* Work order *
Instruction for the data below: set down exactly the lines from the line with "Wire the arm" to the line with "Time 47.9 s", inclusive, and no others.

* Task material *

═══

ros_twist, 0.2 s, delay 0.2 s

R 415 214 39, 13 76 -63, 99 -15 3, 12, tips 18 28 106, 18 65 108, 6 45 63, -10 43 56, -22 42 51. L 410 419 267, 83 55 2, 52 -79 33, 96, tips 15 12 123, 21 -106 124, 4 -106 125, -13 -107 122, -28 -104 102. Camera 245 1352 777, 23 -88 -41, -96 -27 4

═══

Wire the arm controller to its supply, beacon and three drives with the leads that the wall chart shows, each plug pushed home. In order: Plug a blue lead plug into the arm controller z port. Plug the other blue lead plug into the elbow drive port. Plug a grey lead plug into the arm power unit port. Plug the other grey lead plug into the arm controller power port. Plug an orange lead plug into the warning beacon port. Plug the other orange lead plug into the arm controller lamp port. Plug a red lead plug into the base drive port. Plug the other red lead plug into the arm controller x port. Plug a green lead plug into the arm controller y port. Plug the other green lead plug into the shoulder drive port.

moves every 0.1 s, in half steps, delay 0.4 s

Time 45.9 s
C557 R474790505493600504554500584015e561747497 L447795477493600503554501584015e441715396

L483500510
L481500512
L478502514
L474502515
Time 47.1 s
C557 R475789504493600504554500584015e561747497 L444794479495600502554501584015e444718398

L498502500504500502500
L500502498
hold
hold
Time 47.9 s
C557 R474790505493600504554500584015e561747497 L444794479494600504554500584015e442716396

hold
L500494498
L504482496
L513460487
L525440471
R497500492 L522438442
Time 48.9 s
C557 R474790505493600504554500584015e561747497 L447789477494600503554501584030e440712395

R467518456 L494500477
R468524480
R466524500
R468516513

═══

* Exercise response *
Wire the arm controller to its supply, beacon and three drives with the leads that the wall chart shows, each plug pushed home. In order: Plug a blue lead plug into the arm controller z port. Plug the other blue lead plug into the elbow drive port. Plug a grey lead plug into the arm power unit port. Plug the other grey lead plug into the arm controller power port. Plug an orange lead plug into the warning beacon port. Plug the other orange lead plug into the arm controller lamp port. Plug a red lead plug into the base drive port. Plug the other red lead plug into the arm controller x port. Plug a green lead plug into the arm controller y port. Plug the other green lead plug into the shoulder drive port.

moves every 0.1 s, in half steps, delay 0.4 s

Time 45.9 s
C557 R474790505493600504554500584015e561747497 L447795477493600503554501584015e441715396

L483500510
L481500512
L478502514
L474502515
Time 47.1 s
C557 R475789504493600504554500584015e561747497 L444794479495600502554501584015e444718398

L498502500504500502500
L500502498
hold
hold
Time 47.9 s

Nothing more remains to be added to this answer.